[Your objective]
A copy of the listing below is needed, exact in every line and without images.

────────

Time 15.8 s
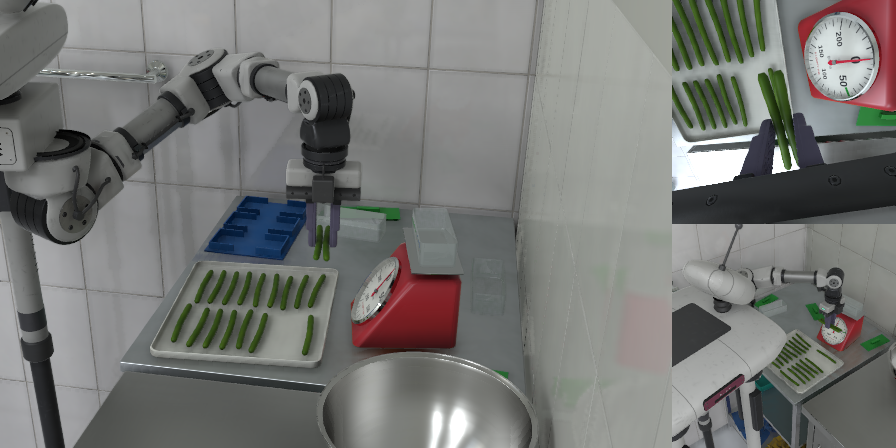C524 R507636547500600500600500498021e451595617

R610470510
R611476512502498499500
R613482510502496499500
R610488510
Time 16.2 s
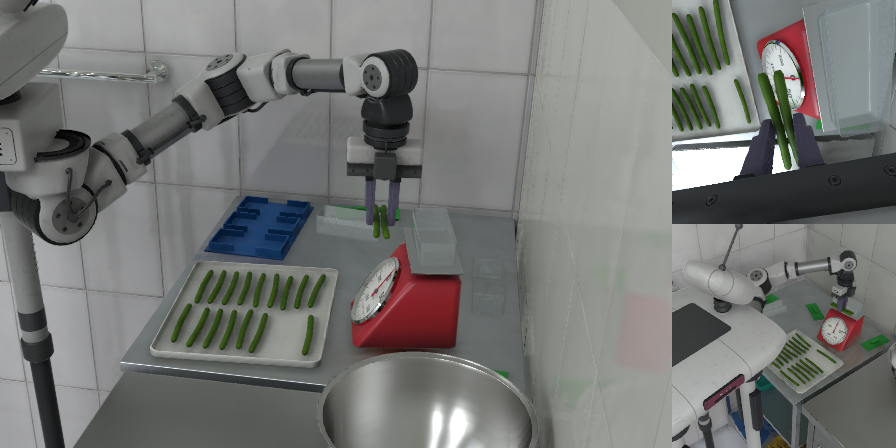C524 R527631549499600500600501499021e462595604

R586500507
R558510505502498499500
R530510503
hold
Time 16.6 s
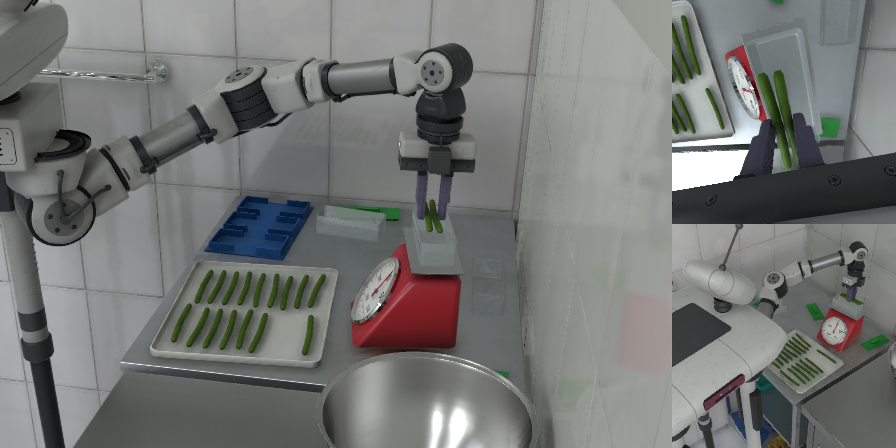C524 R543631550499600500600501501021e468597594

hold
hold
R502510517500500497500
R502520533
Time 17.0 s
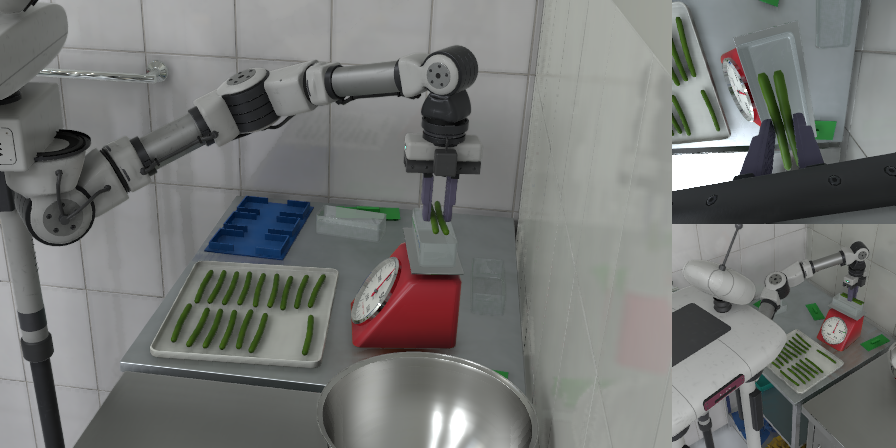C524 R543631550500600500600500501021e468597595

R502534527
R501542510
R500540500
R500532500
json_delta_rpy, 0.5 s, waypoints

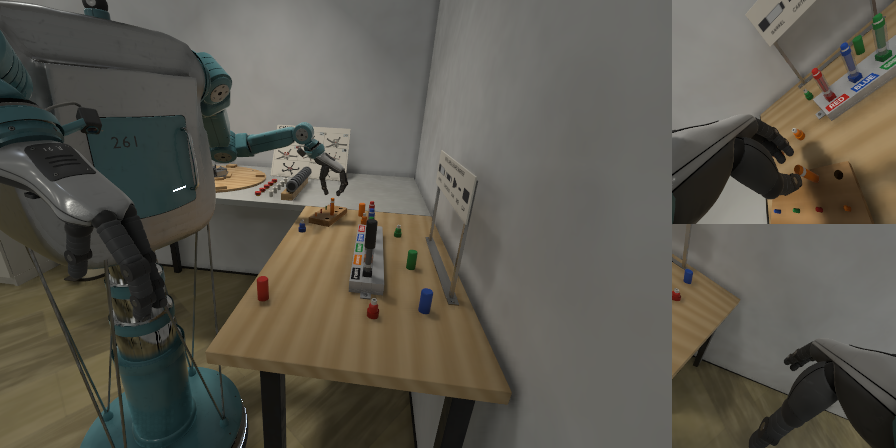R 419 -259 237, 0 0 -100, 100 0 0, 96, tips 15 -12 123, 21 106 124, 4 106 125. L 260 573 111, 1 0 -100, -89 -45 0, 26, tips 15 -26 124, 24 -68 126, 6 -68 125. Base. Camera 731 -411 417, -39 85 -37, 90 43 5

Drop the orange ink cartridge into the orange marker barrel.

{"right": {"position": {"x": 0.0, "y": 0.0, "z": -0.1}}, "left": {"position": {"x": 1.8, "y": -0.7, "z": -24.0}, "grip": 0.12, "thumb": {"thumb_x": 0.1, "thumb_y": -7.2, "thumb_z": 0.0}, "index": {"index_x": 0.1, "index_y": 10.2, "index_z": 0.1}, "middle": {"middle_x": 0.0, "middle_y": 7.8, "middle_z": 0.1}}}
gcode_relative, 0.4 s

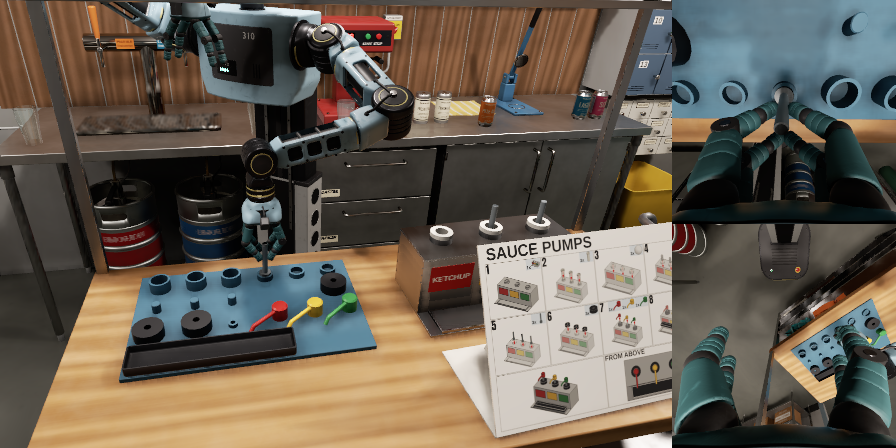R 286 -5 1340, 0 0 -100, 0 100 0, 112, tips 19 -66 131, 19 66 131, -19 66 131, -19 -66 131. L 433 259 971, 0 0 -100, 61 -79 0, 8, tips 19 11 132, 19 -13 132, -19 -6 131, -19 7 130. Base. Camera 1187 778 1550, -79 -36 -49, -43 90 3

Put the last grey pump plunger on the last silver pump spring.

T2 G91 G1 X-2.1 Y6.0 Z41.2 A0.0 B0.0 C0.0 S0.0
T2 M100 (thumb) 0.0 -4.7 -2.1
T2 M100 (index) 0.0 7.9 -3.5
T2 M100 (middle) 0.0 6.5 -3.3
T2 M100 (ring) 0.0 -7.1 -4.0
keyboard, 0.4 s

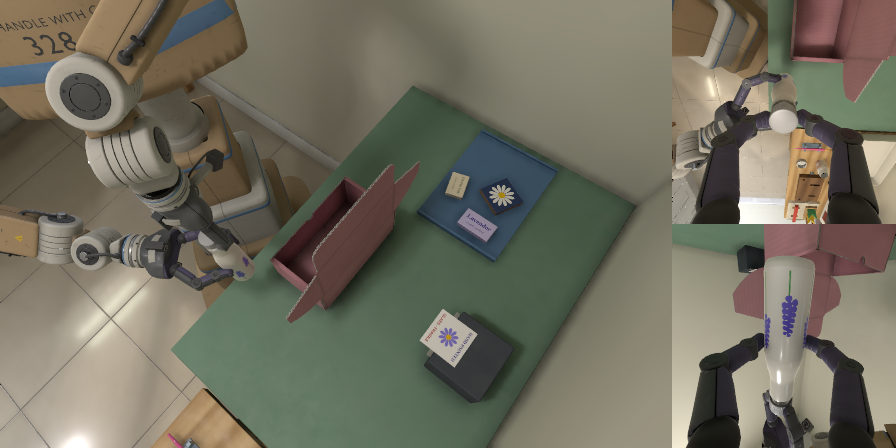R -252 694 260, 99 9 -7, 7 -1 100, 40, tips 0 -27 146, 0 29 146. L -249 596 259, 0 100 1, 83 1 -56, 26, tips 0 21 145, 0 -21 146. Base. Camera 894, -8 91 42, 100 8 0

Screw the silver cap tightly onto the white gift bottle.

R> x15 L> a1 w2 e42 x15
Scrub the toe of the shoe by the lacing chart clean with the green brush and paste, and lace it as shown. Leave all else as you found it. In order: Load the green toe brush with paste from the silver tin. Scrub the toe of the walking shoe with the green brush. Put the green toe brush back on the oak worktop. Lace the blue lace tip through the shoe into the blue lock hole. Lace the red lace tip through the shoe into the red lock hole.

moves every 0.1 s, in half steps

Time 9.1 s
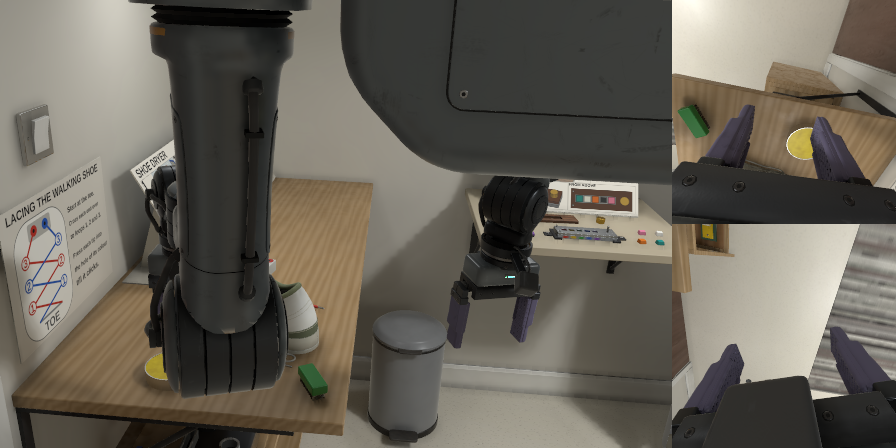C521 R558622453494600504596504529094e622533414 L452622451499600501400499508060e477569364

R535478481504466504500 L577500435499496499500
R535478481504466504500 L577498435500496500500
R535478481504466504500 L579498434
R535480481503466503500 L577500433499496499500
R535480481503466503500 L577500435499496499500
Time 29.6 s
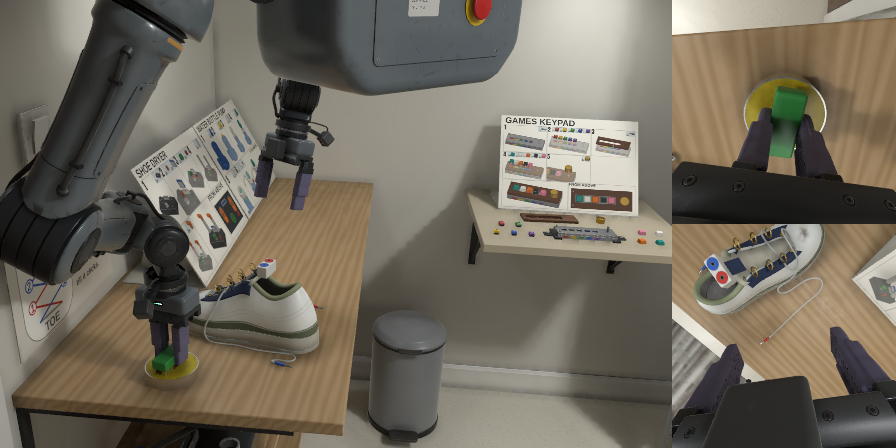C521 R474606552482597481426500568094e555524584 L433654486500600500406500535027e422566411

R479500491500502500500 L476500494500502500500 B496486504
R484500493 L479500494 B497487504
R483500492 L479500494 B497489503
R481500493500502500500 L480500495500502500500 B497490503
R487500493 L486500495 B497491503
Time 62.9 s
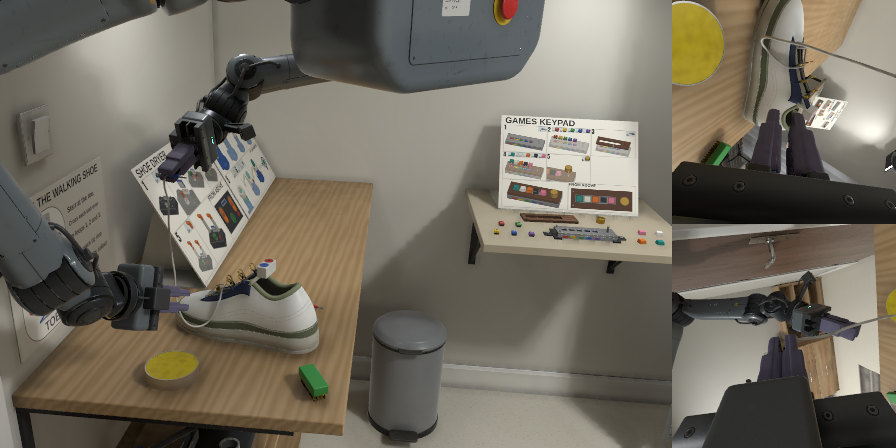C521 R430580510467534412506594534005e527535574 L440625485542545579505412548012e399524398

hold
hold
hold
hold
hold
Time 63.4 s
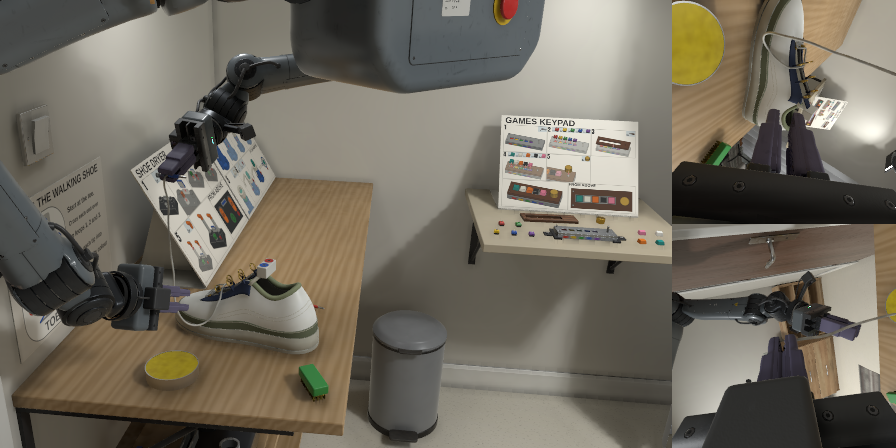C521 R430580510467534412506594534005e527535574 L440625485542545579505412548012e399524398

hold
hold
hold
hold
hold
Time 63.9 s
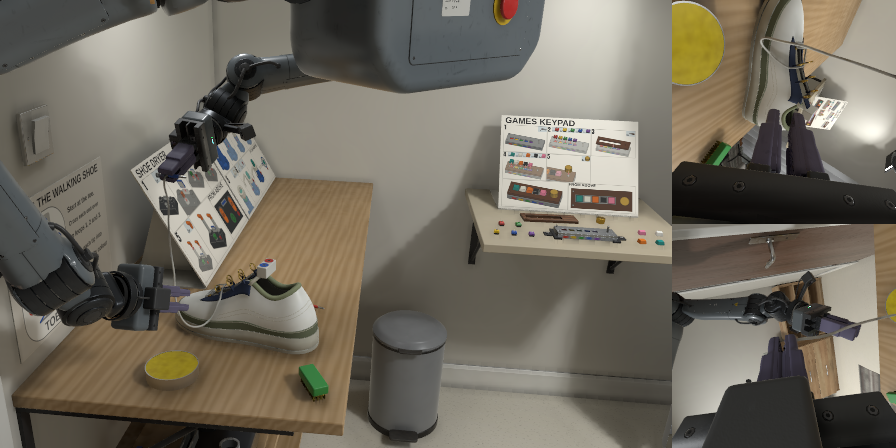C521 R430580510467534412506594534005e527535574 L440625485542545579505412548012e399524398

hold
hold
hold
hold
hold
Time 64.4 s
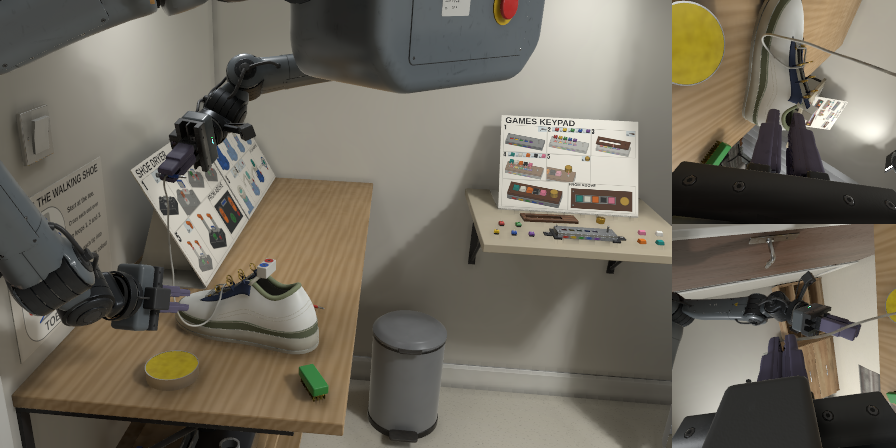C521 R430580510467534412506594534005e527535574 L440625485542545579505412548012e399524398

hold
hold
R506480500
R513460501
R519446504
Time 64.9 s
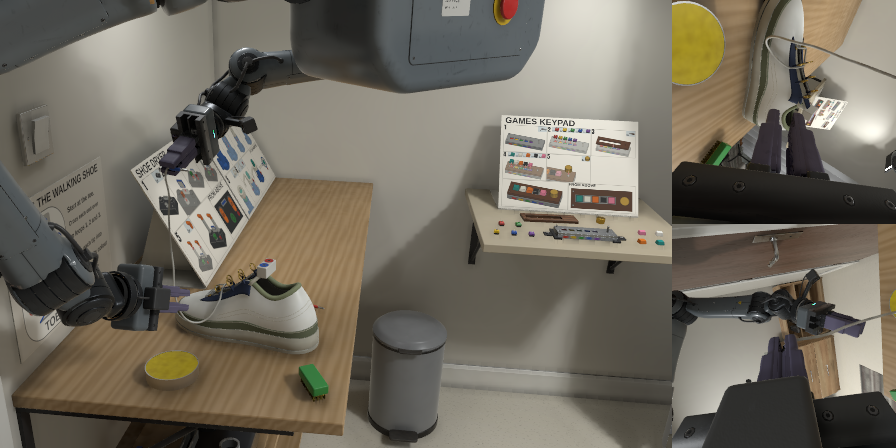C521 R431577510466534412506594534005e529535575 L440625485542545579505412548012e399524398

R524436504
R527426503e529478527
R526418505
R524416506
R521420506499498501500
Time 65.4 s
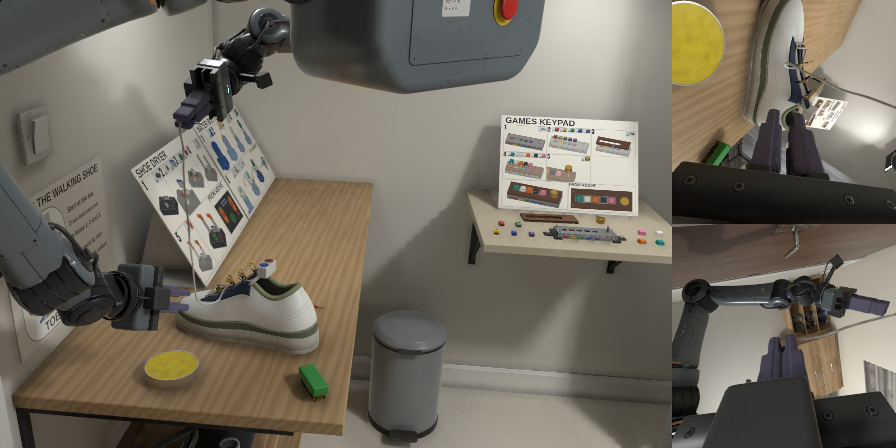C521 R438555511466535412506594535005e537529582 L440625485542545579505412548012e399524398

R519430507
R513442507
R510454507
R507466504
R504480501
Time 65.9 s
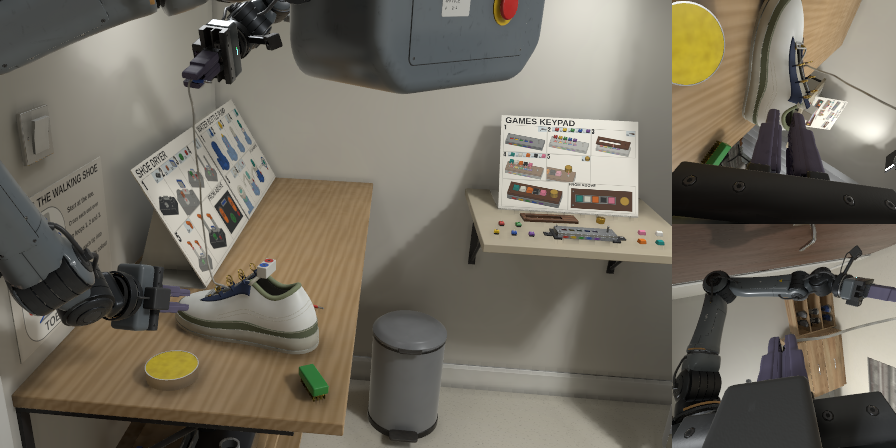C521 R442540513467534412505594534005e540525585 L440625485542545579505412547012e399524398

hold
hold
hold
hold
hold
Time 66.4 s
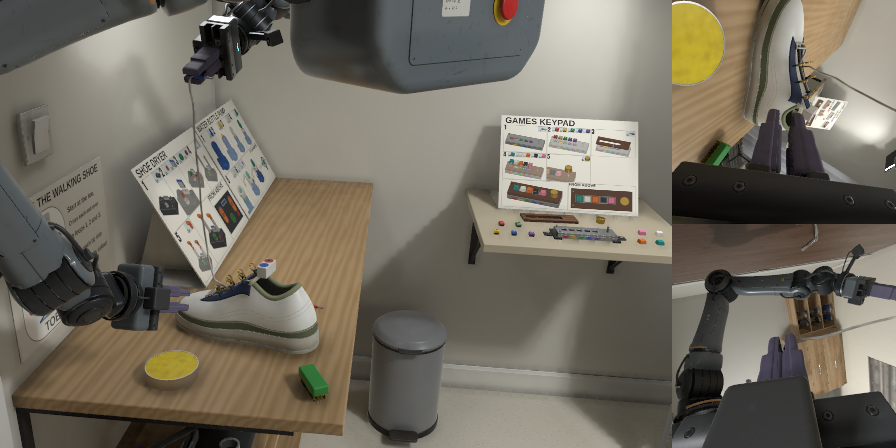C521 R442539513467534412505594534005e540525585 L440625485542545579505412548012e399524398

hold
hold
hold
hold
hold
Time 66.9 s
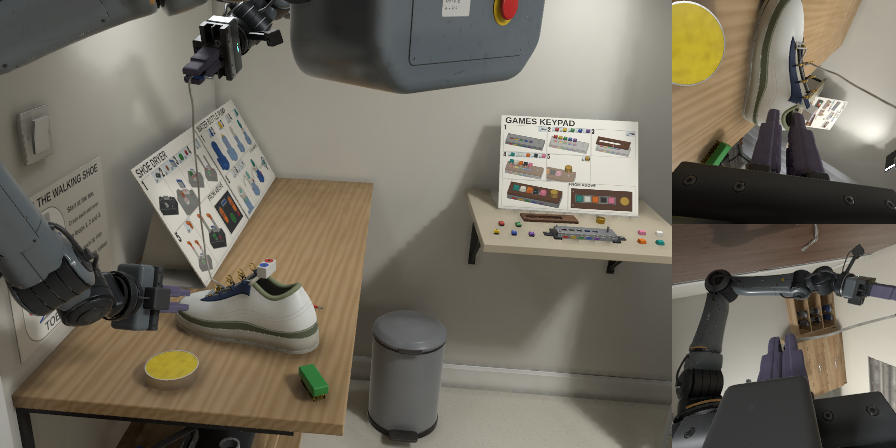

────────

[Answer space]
Time 15.8 s
C524 R507636547500600500600500498021e451595617

R610470510
R611476512502498499500
R613482510502496499500
R610488510
Time 16.2 s
C524 R527631549499600500600501499021e462595604

R586500507
R558510505502498499500
R530510503
hold
Time 16.6 s
C524 R543631550499600500600501501021e468597594

hold
hold
R502510517500500497500
R502520533
Time 17.0 s
C524 R543631550500600500600500501021e468597595

R502534527
R501542510
R500540500
R500532500
json_delta_rpy, 0.5 s, waypoints

R 419 -259 237, 0 0 -100, 100 0 0, 96, tips 15 -12 123, 21 106 124, 4 106 125. L 260 573 111, 1 0 -100, -89 -45 0, 26, tips 15 -26 124, 24 -68 126, 6 -68 125. Base. Camera 731 -411 417, -39 85 -37, 90 43 5

Drop the orange ink cartridge into the orange marker barrel.

{"right": {"position": {"x": 0.0, "y": 0.0, "z": -0.1}}, "left": {"position": {"x": 1.8, "y": -0.7, "z": -24.0}, "grip": 0.12, "thumb": {"thumb_x": 0.1, "thumb_y": -7.2, "thumb_z": 0.0}, "index": {"index_x": 0.1, "index_y": 10.2, "index_z": 0.1}, "middle": {"middle_x": 0.0, "middle_y": 7.8, "middle_z": 0.1}}}
gcode_relative, 0.4 s

R 286 -5 1340, 0 0 -100, 0 100 0, 112, tips 19 -66 131, 19 66 131, -19 66 131, -19 -66 131. L 433 259 971, 0 0 -100, 61 -79 0, 8, tips 19 11 132, 19 -13 132, -19 -6 131, -19 7 130. Base. Camera 1187 778 1550, -79 -36 -49, -43 90 3

Put the last grey pump plunger on the last silver pump spring.

T2 G91 G1 X-2.1 Y6.0 Z41.2 A0.0 B0.0 C0.0 S0.0
T2 M100 (thumb) 0.0 -4.7 -2.1
T2 M100 (index) 0.0 7.9 -3.5
T2 M100 (middle) 0.0 6.5 -3.3
T2 M100 (ring) 0.0 -7.1 -4.0
keyboard, 0.4 s

R -252 694 260, 99 9 -7, 7 -1 100, 40, tips 0 -27 146, 0 29 146. L -249 596 259, 0 100 1, 83 1 -56, 26, tips 0 21 145, 0 -21 146. Base. Camera 894, -8 91 42, 100 8 0

Screw the silver cap tightly onto the white gift bottle.

R> x15 L> a1 w2 e42 x15
Scrub the toe of the shoe by the lacing chart clean with the green brush and paste, and lace it as shown. Leave all else as you found it. In order: Load the green toe brush with paste from the silver tin. Scrub the toe of the walking shoe with the green brush. Put the green toe brush back on the oak worktop. Lace the blue lace tip through the shoe into the blue lock hole. Lace the red lace tip through the shoe into the red lock hole.

moves every 0.1 s, in half steps

Time 9.1 s
C521 R558622453494600504596504529094e622533414 L452622451499600501400499508060e477569364

R535478481504466504500 L577500435499496499500
R535478481504466504500 L577498435500496500500
R535478481504466504500 L579498434
R535480481503466503500 L577500433499496499500
R535480481503466503500 L577500435499496499500
Time 29.6 s
C521 R474606552482597481426500568094e555524584 L433654486500600500406500535027e422566411

R479500491500502500500 L476500494500502500500 B496486504
R484500493 L479500494 B497487504
R483500492 L479500494 B497489503
R481500493500502500500 L480500495500502500500 B497490503
R487500493 L486500495 B497491503
Time 62.9 s
C521 R430580510467534412506594534005e527535574 L440625485542545579505412548012e399524398

hold
hold
hold
hold
hold
Time 63.4 s
C521 R430580510467534412506594534005e527535574 L440625485542545579505412548012e399524398

hold
hold
hold
hold
hold
Time 63.9 s
C521 R430580510467534412506594534005e527535574 L440625485542545579505412548012e399524398

hold
hold
hold
hold
hold
Time 64.4 s
C521 R430580510467534412506594534005e527535574 L440625485542545579505412548012e399524398

hold
hold
R506480500
R513460501
R519446504
Time 64.9 s
C521 R431577510466534412506594534005e529535575 L440625485542545579505412548012e399524398

R524436504
R527426503e529478527
R526418505
R524416506
R521420506499498501500
Time 65.4 s
C521 R438555511466535412506594535005e537529582 L440625485542545579505412548012e399524398

R519430507
R513442507
R510454507
R507466504
R504480501
Time 65.9 s
C521 R442540513467534412505594534005e540525585 L440625485542545579505412547012e399524398

hold
hold
hold
hold
hold
Time 66.4 s
C521 R442539513467534412505594534005e540525585 L440625485542545579505412548012e399524398

hold
hold
hold
hold
hold
Time 66.9 s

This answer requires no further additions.